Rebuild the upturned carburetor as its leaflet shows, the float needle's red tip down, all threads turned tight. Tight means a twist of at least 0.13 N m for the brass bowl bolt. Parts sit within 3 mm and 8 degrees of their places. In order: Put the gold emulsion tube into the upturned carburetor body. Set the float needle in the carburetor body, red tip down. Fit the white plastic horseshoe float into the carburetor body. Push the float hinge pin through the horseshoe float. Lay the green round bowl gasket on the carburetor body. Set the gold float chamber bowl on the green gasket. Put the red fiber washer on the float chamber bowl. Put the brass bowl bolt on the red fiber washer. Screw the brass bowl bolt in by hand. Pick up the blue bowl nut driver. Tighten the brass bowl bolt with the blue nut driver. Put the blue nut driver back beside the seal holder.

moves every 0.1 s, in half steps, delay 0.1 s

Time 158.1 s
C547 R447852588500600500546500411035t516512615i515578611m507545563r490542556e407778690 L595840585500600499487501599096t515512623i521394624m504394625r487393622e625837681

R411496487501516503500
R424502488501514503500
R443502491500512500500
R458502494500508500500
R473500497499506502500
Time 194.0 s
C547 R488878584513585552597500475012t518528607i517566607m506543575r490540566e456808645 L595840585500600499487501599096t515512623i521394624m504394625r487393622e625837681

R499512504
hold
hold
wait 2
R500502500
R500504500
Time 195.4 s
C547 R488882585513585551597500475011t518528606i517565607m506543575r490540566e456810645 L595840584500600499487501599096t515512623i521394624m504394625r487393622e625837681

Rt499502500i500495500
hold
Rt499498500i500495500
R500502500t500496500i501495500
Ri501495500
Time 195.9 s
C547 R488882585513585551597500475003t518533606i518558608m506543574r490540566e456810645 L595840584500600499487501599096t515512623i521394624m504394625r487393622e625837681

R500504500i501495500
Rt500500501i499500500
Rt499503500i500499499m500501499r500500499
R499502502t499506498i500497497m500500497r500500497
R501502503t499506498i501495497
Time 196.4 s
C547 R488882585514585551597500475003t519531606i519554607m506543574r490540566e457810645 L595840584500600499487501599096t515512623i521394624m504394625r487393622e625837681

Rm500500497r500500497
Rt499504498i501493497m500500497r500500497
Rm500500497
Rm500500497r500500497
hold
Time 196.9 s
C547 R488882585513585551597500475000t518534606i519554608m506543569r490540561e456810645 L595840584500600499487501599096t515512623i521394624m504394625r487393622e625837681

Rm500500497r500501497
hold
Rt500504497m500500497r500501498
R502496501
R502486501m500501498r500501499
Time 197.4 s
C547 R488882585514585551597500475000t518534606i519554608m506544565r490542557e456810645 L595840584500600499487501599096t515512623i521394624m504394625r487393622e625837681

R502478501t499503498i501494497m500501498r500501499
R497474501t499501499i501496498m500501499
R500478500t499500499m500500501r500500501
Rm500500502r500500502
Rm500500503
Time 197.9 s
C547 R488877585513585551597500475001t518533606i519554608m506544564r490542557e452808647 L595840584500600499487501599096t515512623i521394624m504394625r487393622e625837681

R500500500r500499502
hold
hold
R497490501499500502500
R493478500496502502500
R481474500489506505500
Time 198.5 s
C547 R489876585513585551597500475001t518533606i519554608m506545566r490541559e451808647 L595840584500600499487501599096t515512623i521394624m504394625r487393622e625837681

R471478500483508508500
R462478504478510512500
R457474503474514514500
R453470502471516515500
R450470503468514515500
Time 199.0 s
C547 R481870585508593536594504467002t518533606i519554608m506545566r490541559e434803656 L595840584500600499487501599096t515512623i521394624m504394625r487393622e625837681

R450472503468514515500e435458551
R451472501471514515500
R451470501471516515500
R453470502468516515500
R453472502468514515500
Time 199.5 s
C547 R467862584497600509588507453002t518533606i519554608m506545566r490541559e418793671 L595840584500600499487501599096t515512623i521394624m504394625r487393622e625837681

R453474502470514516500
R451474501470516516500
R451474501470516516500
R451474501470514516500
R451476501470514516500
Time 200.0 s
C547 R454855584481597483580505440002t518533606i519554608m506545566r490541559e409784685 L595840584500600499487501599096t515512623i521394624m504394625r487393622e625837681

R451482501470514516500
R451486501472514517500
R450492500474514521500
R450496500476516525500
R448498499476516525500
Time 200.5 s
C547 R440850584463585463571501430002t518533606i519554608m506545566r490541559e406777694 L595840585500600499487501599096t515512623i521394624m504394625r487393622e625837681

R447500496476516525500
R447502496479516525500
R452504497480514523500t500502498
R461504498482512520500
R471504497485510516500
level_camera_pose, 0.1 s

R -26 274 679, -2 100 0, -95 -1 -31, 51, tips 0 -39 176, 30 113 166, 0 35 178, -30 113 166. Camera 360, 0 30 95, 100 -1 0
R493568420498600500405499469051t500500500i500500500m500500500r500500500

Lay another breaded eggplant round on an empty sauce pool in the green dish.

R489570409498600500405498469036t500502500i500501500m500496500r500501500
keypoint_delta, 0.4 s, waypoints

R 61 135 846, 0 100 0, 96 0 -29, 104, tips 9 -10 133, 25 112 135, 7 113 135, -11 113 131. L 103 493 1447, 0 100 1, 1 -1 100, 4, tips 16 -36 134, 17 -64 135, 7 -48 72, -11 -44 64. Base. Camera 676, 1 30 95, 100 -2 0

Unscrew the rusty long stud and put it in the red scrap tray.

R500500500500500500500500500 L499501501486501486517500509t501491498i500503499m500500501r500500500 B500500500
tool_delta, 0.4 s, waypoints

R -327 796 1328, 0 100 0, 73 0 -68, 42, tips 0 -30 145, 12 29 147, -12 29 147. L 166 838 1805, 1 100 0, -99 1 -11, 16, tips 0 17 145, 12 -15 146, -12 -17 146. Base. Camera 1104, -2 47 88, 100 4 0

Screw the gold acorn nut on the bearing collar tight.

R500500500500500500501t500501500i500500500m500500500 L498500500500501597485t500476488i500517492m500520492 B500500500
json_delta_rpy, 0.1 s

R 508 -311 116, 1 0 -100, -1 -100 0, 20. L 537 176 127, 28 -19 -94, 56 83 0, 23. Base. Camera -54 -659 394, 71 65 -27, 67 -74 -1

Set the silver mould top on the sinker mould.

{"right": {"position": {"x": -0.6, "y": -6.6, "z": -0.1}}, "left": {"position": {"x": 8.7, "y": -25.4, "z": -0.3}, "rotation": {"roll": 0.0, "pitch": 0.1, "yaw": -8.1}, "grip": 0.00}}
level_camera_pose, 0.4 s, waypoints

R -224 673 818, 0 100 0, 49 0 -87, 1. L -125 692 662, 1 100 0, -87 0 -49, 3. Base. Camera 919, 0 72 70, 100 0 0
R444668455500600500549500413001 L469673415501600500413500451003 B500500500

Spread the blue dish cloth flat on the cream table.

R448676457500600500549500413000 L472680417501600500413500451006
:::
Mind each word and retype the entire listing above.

Rebuild the upturned carburetor as its leaflet shows, the float needle's red tip down, all threads turned tight. Tight means a twist of at least 0.13 N m for the brass bowl bolt. Parts sit within 3 mm and 8 degrees of their places. In order: Put the gold emulsion tube into the upturned carburetor body. Set the float needle in the carburetor body, red tip down. Fit the white plastic horseshoe float into the carburetor body. Push the float hinge pin through the horseshoe float. Lay the green round bowl gasket on the carburetor body. Set the gold float chamber bowl on the green gasket. Put the red fiber washer on the float chamber bowl. Put the brass bowl bolt on the red fiber washer. Screw the brass bowl bolt in by hand. Pick up the blue bowl nut driver. Tighten the brass bowl bolt with the blue nut driver. Put the blue nut driver back beside the seal holder.

moves every 0.1 s, in half steps, delay 0.1 s

Time 158.1 s
C547 R447852588500600500546500411035t516512615i515578611m507545563r490542556e407778690 L595840585500600499487501599096t515512623i521394624m504394625r487393622e625837681

R411496487501516503500
R424502488501514503500
R443502491500512500500
R458502494500508500500
R473500497499506502500
Time 194.0 s
C547 R488878584513585552597500475012t518528607i517566607m506543575r490540566e456808645 L595840585500600499487501599096t515512623i521394624m504394625r487393622e625837681

R499512504
hold
hold
wait 2
R500502500
R500504500
Time 195.4 s
C547 R488882585513585551597500475011t518528606i517565607m506543575r490540566e456810645 L595840584500600499487501599096t515512623i521394624m504394625r487393622e625837681

Rt499502500i500495500
hold
Rt499498500i500495500
R500502500t500496500i501495500
Ri501495500
Time 195.9 s
C547 R488882585513585551597500475003t518533606i518558608m506543574r490540566e456810645 L595840584500600499487501599096t515512623i521394624m504394625r487393622e625837681

R500504500i501495500
Rt500500501i499500500
Rt499503500i500499499m500501499r500500499
R499502502t499506498i500497497m500500497r500500497
R501502503t499506498i501495497
Time 196.4 s
C547 R488882585514585551597500475003t519531606i519554607m506543574r490540566e457810645 L595840584500600499487501599096t515512623i521394624m504394625r487393622e625837681

Rm500500497r500500497
Rt499504498i501493497m500500497r500500497
Rm500500497
Rm500500497r500500497
hold
Time 196.9 s
C547 R488882585513585551597500475000t518534606i519554608m506543569r490540561e456810645 L595840584500600499487501599096t515512623i521394624m504394625r487393622e625837681

Rm500500497r500501497
hold
Rt500504497m500500497r500501498
R502496501
R502486501m500501498r500501499
Time 197.4 s
C547 R488882585514585551597500475000t518534606i519554608m506544565r490542557e456810645 L595840584500600499487501599096t515512623i521394624m504394625r487393622e625837681

R502478501t499503498i501494497m500501498r500501499
R497474501t499501499i501496498m500501499
R500478500t499500499m500500501r500500501
Rm500500502r500500502
Rm500500503
Time 197.9 s
C547 R488877585513585551597500475001t518533606i519554608m506544564r490542557e452808647 L595840584500600499487501599096t515512623i521394624m504394625r487393622e625837681

R500500500r500499502
hold
hold
R497490501499500502500
R493478500496502502500
R481474500489506505500
Time 198.5 s
C547 R489876585513585551597500475001t518533606i519554608m506545566r490541559e451808647 L595840584500600499487501599096t515512623i521394624m504394625r487393622e625837681

R471478500483508508500
R462478504478510512500
R457474503474514514500
R453470502471516515500
R450470503468514515500
Time 199.0 s
C547 R481870585508593536594504467002t518533606i519554608m506545566r490541559e434803656 L595840584500600499487501599096t515512623i521394624m504394625r487393622e625837681

R450472503468514515500e435458551
R451472501471514515500
R451470501471516515500
R453470502468516515500
R453472502468514515500
Time 199.5 s
C547 R467862584497600509588507453002t518533606i519554608m506545566r490541559e418793671 L595840584500600499487501599096t515512623i521394624m504394625r487393622e625837681

R453474502470514516500
R451474501470516516500
R451474501470516516500
R451474501470514516500
R451476501470514516500
Time 200.0 s
C547 R454855584481597483580505440002t518533606i519554608m506545566r490541559e409784685 L595840584500600499487501599096t515512623i521394624m504394625r487393622e625837681

R451482501470514516500
R451486501472514517500
R450492500474514521500
R450496500476516525500
R448498499476516525500
Time 200.5 s
C547 R440850584463585463571501430002t518533606i519554608m506545566r490541559e406777694 L595840585500600499487501599096t515512623i521394624m504394625r487393622e625837681

R447500496476516525500
R447502496479516525500
R452504497480514523500t500502498
R461504498482512520500
R471504497485510516500
level_camera_pose, 0.1 s

R -26 274 679, -2 100 0, -95 -1 -31, 51, tips 0 -39 176, 30 113 166, 0 35 178, -30 113 166. Camera 360, 0 30 95, 100 -1 0
R493568420498600500405499469051t500500500i500500500m500500500r500500500

Lay another breaded eggplant round on an empty sauce pool in the green dish.

R489570409498600500405498469036t500502500i500501500m500496500r500501500
keypoint_delta, 0.4 s, waypoints

R 61 135 846, 0 100 0, 96 0 -29, 104, tips 9 -10 133, 25 112 135, 7 113 135, -11 113 131. L 103 493 1447, 0 100 1, 1 -1 100, 4, tips 16 -36 134, 17 -64 135, 7 -48 72, -11 -44 64. Base. Camera 676, 1 30 95, 100 -2 0

Unscrew the rusty long stud and put it in the red scrap tray.

R500500500500500500500500500 L499501501486501486517500509t501491498i500503499m500500501r500500500 B500500500
tool_delta, 0.4 s, waypoints

R -327 796 1328, 0 100 0, 73 0 -68, 42, tips 0 -30 145, 12 29 147, -12 29 147. L 166 838 1805, 1 100 0, -99 1 -11, 16, tips 0 17 145, 12 -15 146, -12 -17 146. Base. Camera 1104, -2 47 88, 100 4 0

Screw the gold acorn nut on the bearing collar tight.

R500500500500500500501t500501500i500500500m500500500 L498500500500501597485t500476488i500517492m500520492 B500500500
json_delta_rpy, 0.1 s

R 508 -311 116, 1 0 -100, -1 -100 0, 20. L 537 176 127, 28 -19 -94, 56 83 0, 23. Base. Camera -54 -659 394, 71 65 -27, 67 -74 -1

Set the silver mould top on the sinker mould.

{"right": {"position": {"x": -0.6, "y": -6.6, "z": -0.1}}, "left": {"position": {"x": 8.7, "y": -25.4, "z": -0.3}, "rotation": {"roll": 0.0, "pitch": 0.1, "yaw": -8.1}, "grip": 0.00}}
level_camera_pose, 0.4 s, waypoints

R -224 673 818, 0 100 0, 49 0 -87, 1. L -125 692 662, 1 100 0, -87 0 -49, 3. Base. Camera 919, 0 72 70, 100 0 0
R444668455500600500549500413001 L469673415501600500413500451003 B500500500

Spread the blue dish cloth flat on the cream table.

R448676457500600500549500413000 L472680417501600500413500451006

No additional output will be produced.